As entrevistadas relataram sofrimento profundo e indignação com o tratamento dado aos corpos e com a falta de comunicação oficial. Para Tania, esse luto é agravado por estigmas sociais: famílias pobres, negras e periféricas enfrentam discriminações persistentes, que moldam tanto a recepção dos relatos quanto o acesso à verdade e à justiça.
Indícios de abusos e falhas na preservação de cenas
A secretária-executiva destacou que há relatos de ausência de socorro e de possíveis mortes após rendição, mas frisou que não há conclusões fechadas. “Para algumas mães, seus filhos se renderam enquanto ainda estavam vivos e, posteriormente, morreram. Mas esse é o relato das mães”, disse. Segundo ela, é necessário reunir todos os elementos antes de qualquer afirmação definitiva.
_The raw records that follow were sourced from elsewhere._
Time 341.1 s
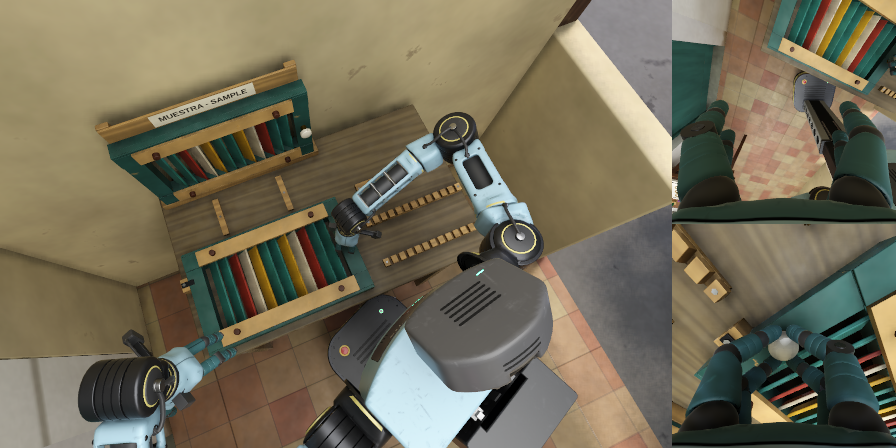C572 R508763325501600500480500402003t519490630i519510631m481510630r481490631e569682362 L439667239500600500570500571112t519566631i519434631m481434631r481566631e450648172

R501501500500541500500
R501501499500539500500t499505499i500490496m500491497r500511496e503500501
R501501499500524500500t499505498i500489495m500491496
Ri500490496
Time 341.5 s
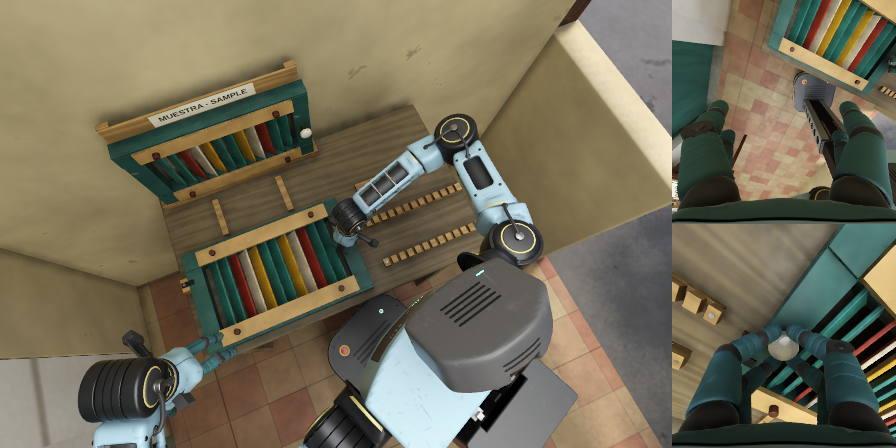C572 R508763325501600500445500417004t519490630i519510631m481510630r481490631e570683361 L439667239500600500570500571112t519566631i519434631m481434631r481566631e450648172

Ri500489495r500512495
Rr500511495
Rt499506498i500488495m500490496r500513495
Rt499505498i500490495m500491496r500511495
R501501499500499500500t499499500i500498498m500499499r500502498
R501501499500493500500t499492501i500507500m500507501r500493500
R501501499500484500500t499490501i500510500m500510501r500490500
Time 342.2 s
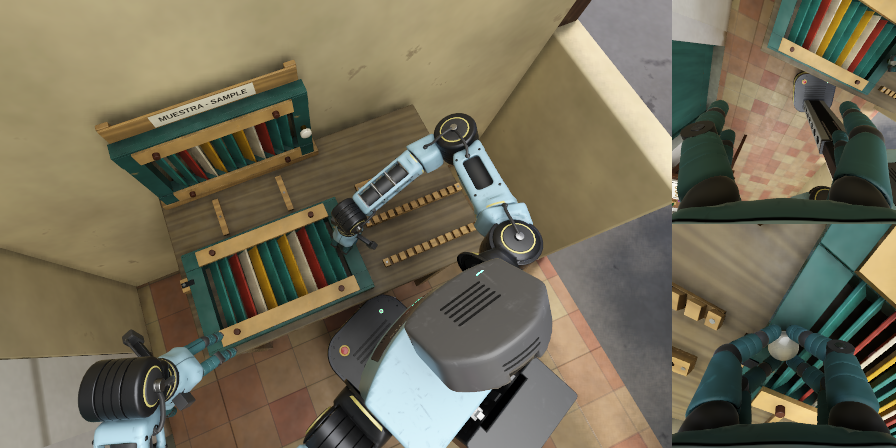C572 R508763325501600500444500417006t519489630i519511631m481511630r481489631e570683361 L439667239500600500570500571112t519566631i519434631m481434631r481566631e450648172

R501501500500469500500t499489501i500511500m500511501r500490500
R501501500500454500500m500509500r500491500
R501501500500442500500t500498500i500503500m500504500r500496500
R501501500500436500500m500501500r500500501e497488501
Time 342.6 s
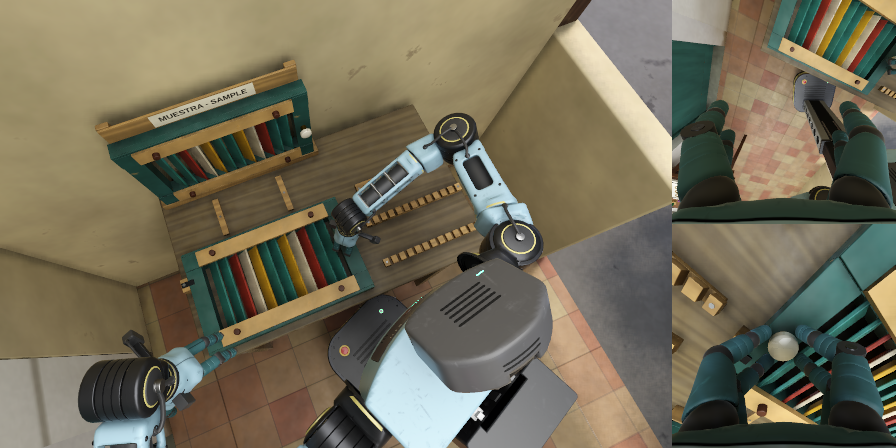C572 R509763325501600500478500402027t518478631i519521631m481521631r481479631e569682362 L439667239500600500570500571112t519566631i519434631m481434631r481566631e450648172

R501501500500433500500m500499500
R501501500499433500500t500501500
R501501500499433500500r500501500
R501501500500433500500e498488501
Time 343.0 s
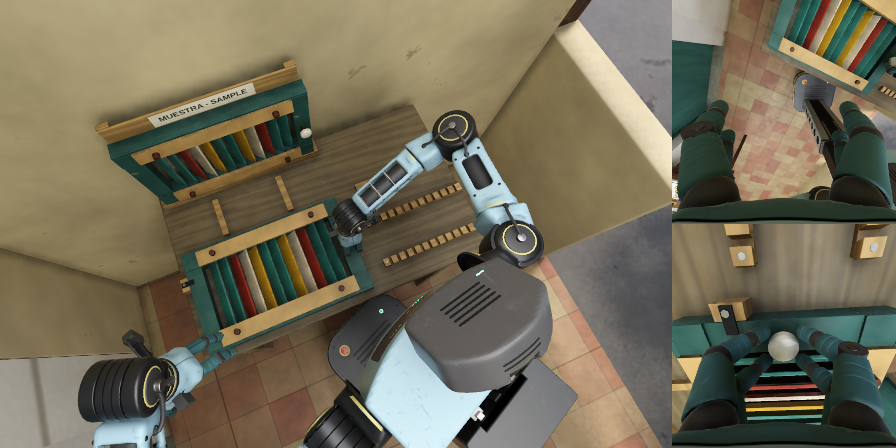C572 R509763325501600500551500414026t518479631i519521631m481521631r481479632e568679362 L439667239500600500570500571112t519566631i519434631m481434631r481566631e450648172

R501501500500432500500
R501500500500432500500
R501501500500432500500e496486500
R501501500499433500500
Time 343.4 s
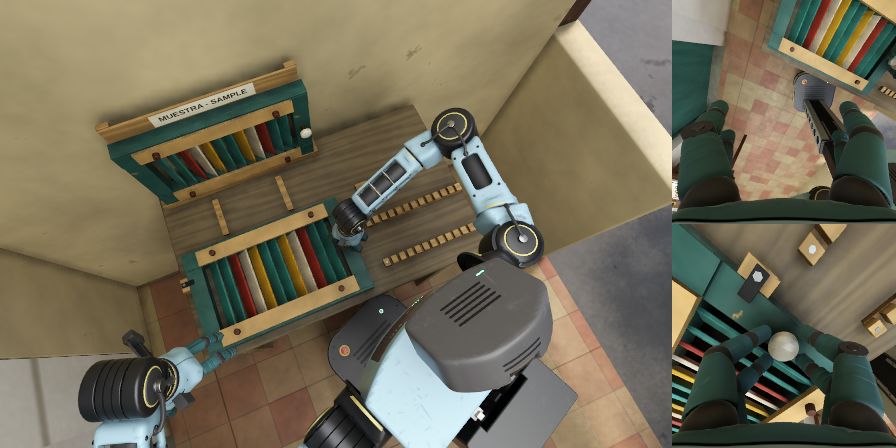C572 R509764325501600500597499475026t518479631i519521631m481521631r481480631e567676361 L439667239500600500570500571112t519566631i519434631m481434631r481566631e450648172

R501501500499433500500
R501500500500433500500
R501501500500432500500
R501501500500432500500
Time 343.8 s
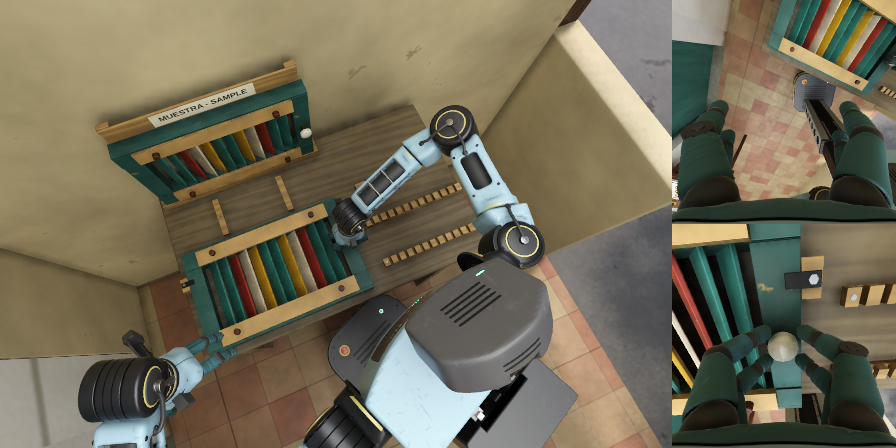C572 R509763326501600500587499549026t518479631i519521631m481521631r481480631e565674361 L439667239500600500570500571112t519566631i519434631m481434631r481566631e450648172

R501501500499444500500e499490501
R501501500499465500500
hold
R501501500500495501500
Um dos pontos que mais despertou preocupação foi a falta de preservação das cenas do crime. Segundo Tania, os corpos foram retirados pela comunidade e não pelas autoridades, o que pode ter eliminado vestígios essenciais. “Perderam-se provavelmente muitos elementos da cena”, declarou. A ausência de perícias imediatas e de rastreamento adequado compromete futuras investigações e a construção de narrativas de memória e verdade.
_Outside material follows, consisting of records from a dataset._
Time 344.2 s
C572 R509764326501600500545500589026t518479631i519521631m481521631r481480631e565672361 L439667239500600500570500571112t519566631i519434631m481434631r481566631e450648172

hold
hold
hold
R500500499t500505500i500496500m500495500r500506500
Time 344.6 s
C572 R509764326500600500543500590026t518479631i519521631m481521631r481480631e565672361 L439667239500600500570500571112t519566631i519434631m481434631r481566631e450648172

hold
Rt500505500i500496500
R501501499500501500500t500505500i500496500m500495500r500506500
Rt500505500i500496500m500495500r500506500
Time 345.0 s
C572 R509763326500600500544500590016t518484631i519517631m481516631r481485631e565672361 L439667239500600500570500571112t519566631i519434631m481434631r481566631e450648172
Como a CIDH conduz a investigação
A comissão trabalha com entrevistas livres, contextualização dos fatos e posterior solicitação formal de informações ao Estado brasileiro. Em outros países, a CIDH já requisitou documentos como laudos de medicina legal e perícias técnicas. Aqui, o procedimento será semelhante. Tania confirmou que o órgão pedirá ao governo as perícias oficiais sobre a operação.
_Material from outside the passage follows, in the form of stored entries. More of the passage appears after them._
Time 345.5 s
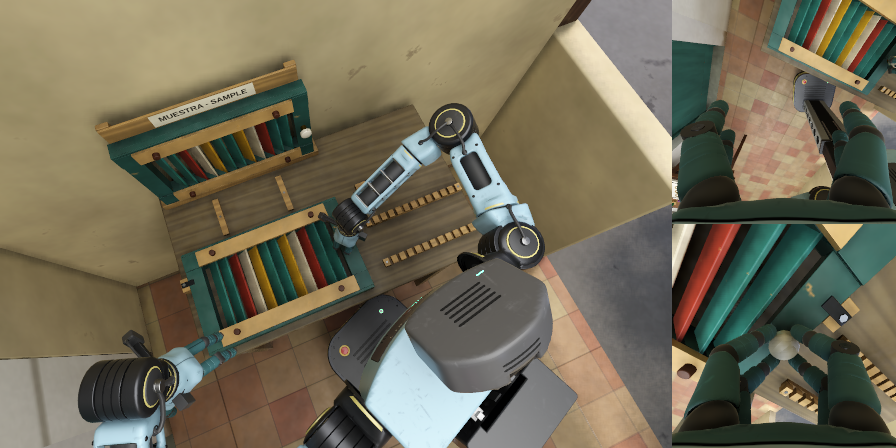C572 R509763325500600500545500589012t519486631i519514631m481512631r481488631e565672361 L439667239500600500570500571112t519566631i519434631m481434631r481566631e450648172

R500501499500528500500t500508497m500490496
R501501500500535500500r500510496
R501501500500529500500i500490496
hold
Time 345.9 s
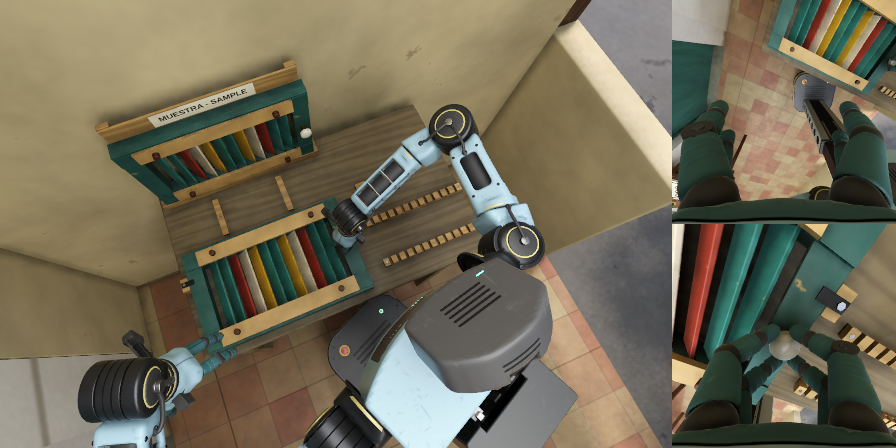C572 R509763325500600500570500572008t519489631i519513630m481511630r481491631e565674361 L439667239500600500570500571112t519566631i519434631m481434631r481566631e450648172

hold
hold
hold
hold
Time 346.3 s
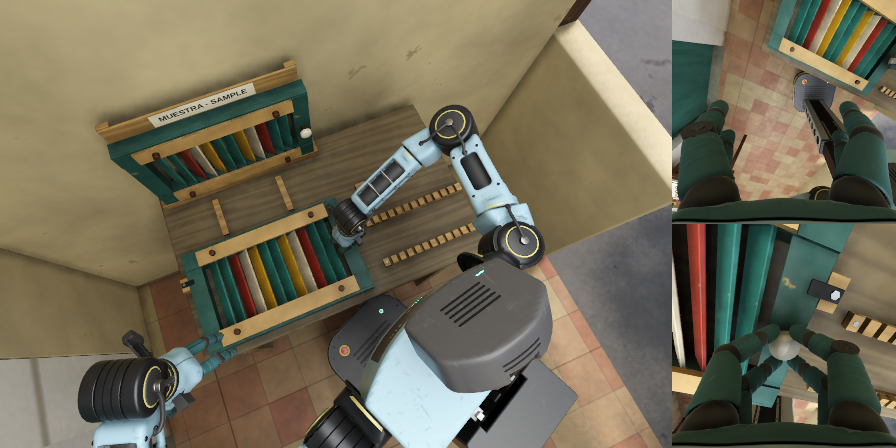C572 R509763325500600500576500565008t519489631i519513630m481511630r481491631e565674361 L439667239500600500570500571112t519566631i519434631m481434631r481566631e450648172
A investigação, segundo ela, não se limita ao episódio de outubro. Desde 2019, quando realizou uma visita in loco, a CIDH acompanha padrões de violência policial recorrentes no Brasil. O relatório de país publicado em 2021 e outros nove comunicados recentes registram preocupação com práticas que afetam sobretudo jovens negros das periferias.
Padrões de violência e repetição histórica
Tania lembrou que os relatos das mulheres da Penha ecoam outros episódios marcantes, como a chacina de Nova Brasília e o caso da favela de Acari, ambos já julgados pela Corte Interamericana. Ela destacou que tais eventos formam um padrão histórico: operações extremamente violentas que se repetem ao longo do tempo, afetando grupos vulneráveis e deixando mães estigmatizadas como “criadoras de delinquentes”.
Mesmo com o número reduzido de depoimentos nesta visita — apenas sete —, a secretária-executiva afirmou que os relatos sustentam uma narrativa consistente quando comparados a informações vindas de organizações da sociedade civil e agentes públicos.
Reunião com o governador Cláudio Castro
A comitiva também se reuniu com o governador do Rio, Cláudio Castro. Segundo Tania, o chefe do Executivo demonstrou disposição em garantir transparência e acesso às informações solicitadas. Ela ressaltou que ainda não enviou os questionamentos formais ao governo, que serão encaminhados após o encerramento da etapa de escuta às famílias.
A comissão reforçou que, embora receba material técnico do Estado, também está aberta a documentos produzidos por organizações independentes — ainda inexistentes para este caso específico, mas em fase de articulação.
Próximos passos e importância regional
A CIDH espera divulgar conclusões preliminares ainda este ano, mas só o fará após receber todas as informações do Estado brasileiro. Para Tania, permitir o escrutínio internacional é sinal de compromisso democrático, sobretudo em momentos de confusão e incerteza.
Ela destacou que o Brasil já foi condenado duas vezes pela Corte Interamericana por episódios semelhantes e que sentenças anteriores indicam caminhos indispensáveis, como ampliar o uso de câmeras corporais, fortalecer mecanismos de controle policial e garantir a independência do Instituto Médico-Legal — uma recomendação que ainda não se concretizou.